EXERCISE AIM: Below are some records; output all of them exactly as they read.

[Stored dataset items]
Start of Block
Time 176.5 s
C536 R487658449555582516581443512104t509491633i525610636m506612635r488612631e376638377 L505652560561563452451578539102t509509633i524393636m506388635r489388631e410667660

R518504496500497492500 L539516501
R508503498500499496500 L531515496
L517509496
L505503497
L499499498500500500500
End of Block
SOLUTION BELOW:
Time 176.5 s
C536 R487658449555582516581443512104t509491633i525610636m506612635r488612631e376638377 L505652560561563452451578539102t509509633i524393636m506388635r489388631e410667660

R518504496500497492500 L539516501
R508503498500499496500 L531515496
L517509496
L505503497
L499499498500500500500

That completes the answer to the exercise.